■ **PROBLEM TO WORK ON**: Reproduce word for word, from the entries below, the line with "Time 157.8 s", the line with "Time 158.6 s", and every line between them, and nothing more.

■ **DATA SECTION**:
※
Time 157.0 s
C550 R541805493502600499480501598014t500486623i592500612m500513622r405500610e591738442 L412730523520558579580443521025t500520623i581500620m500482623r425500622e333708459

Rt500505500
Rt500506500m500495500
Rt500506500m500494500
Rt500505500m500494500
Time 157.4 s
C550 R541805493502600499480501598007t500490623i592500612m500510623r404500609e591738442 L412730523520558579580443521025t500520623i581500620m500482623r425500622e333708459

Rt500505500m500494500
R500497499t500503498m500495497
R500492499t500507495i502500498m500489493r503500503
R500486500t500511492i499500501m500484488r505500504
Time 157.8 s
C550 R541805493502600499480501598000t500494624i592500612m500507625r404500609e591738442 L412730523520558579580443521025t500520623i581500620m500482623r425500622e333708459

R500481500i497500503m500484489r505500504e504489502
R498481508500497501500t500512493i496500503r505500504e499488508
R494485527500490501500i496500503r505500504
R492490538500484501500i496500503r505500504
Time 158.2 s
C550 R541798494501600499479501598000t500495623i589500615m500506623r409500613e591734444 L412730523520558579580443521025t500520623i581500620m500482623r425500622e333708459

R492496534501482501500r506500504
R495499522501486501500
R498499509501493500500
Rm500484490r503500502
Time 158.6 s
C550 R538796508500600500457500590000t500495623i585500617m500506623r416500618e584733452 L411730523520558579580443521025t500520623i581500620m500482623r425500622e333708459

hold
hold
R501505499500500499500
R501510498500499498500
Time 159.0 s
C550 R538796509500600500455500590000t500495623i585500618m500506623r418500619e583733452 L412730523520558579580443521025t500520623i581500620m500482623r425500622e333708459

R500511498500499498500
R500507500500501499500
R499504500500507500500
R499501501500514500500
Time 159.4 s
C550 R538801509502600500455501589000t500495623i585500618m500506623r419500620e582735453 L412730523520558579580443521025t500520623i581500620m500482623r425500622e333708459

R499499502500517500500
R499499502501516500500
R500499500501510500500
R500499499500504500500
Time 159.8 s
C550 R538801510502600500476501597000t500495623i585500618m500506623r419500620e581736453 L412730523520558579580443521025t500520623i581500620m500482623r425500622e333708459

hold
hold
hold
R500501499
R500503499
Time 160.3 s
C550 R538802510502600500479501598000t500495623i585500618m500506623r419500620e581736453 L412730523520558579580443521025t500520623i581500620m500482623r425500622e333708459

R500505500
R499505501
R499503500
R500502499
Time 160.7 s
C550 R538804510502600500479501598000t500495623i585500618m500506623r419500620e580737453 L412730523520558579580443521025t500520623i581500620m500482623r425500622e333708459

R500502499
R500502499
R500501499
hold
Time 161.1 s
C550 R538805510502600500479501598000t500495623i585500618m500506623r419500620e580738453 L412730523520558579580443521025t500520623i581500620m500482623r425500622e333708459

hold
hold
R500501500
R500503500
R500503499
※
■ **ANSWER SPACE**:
Time 157.8 s
C550 R541805493502600499480501598000t500494624i592500612m500507625r404500609e591738442 L412730523520558579580443521025t500520623i581500620m500482623r425500622e333708459

R500481500i497500503m500484489r505500504e504489502
R498481508500497501500t500512493i496500503r505500504e499488508
R494485527500490501500i496500503r505500504
R492490538500484501500i496500503r505500504
Time 158.2 s
C550 R541798494501600499479501598000t500495623i589500615m500506623r409500613e591734444 L412730523520558579580443521025t500520623i581500620m500482623r425500622e333708459

R492496534501482501500r506500504
R495499522501486501500
R498499509501493500500
Rm500484490r503500502
Time 158.6 s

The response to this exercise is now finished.